Sunday, July 6, 2008

Sunday is a School Day!

So here's a funny thing about Israel--Sunday is a regular work day--and school day. It's kind of odd to get used to, but up I got this morning to come to class. The only problem was that I was up late reading (Michael Chabon's The Yiddish Policemen's Union--which I'm really enjoying). It felt like it would still be the weekend this morning, but alas . . .

I had a really nice Shabbat, with dinner here at Pardes with many of my classmates and then a lovely Shabbat morning at the local Reform synagogue. It happens to be just across the street from my apartment. It is really nice--very informal but with lots of singing. There was a bar mitzvah, and the kid was really sweet, and his family and the whole congregation just seemed so happy. For those of you up on synagogue stuff, one interesting thing is that this Reform congregation does a full kriah (Torah reading) but not musaf. I find if very interesting to see the differences between US and Israeli denominational distinctions.
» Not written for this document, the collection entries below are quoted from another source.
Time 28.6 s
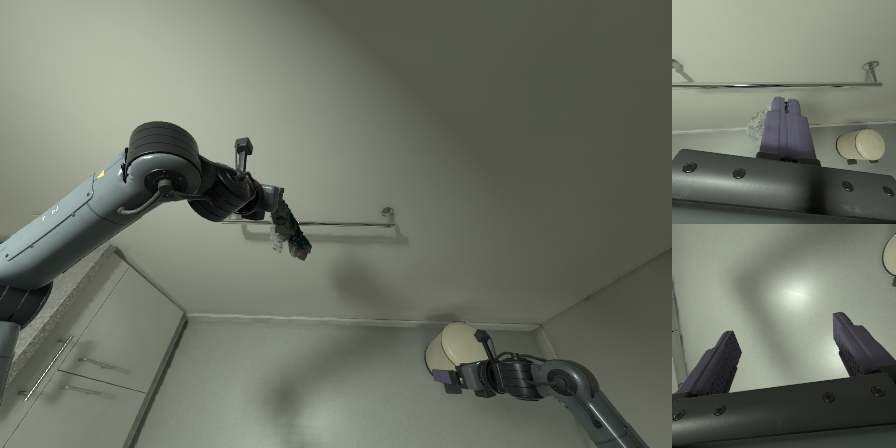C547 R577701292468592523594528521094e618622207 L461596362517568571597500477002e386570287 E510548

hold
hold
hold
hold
After lunch I had a long, hot, uphill walk to my lunch invitation. It was about 95 degrees out, and after the 25 minute walk, I arrived at my destination with quite a womanly glow. Luckily, they had air conditioning! Lunch was really nice, with excellent food and good company. A few other students were also invited, as was another Pardes faculty member, and there was lots of Jewish education talk and connections made to all our mutual friends, colleagues, and acquaintances. Around 4 pm I headed back home for a nice, long nap.

As I've been meeting more and more people and getting to know my fellow students better, one of the things I keep thinking about is the permanence/impermanence of relationships formed during times like these. For me, this is sort of an interlude away from my "real life." I think when I was younger, I met new people all the time, and I was usually open to the possibility that they might be people who would play a part in my life as it developed. During college and graduate school, I was friendly with lots of people, and I didn't know then which ones of them would be permanent fixtures as opposed to those who, while important, wouldn't necessarily become long-term actors in the drama of my life.

As I've aged, I think the cast (to extend the metaphor) of my life has gotten a lot more stable. If I spent my teens and early twenties "auditioning" people, the last 15 years have solidified who my "people" are. Some things still are evolving, of course, but not in the way they once were. I'm not really auditioning for as many roles any more--I already have a husband, children, close friends, extended family, colleagues, etc. So as I meet new people here, I wonder about if/how to fit them into my already pretty full cast. It isn't that I don't want new friends--in fact, I'm pretty friendly and like meeting new people. But I don't necessarily know if a great conversation or couple of friendly dinners mean that this is someone that I'll be talking to five years from now or someone whose name I won't remember in a year or two.

I'm not sure it's a bad thing, and it may just be inevitable, but it definitely gives me a sense of my own rootedness in my life. One of the many gifts of this experience is being able to see my life from different perspectives, and I am very aware that this consciousness is due to the challenge and opportunity of being here.

On that note, I'll sign off. Still working on getting pictures posted!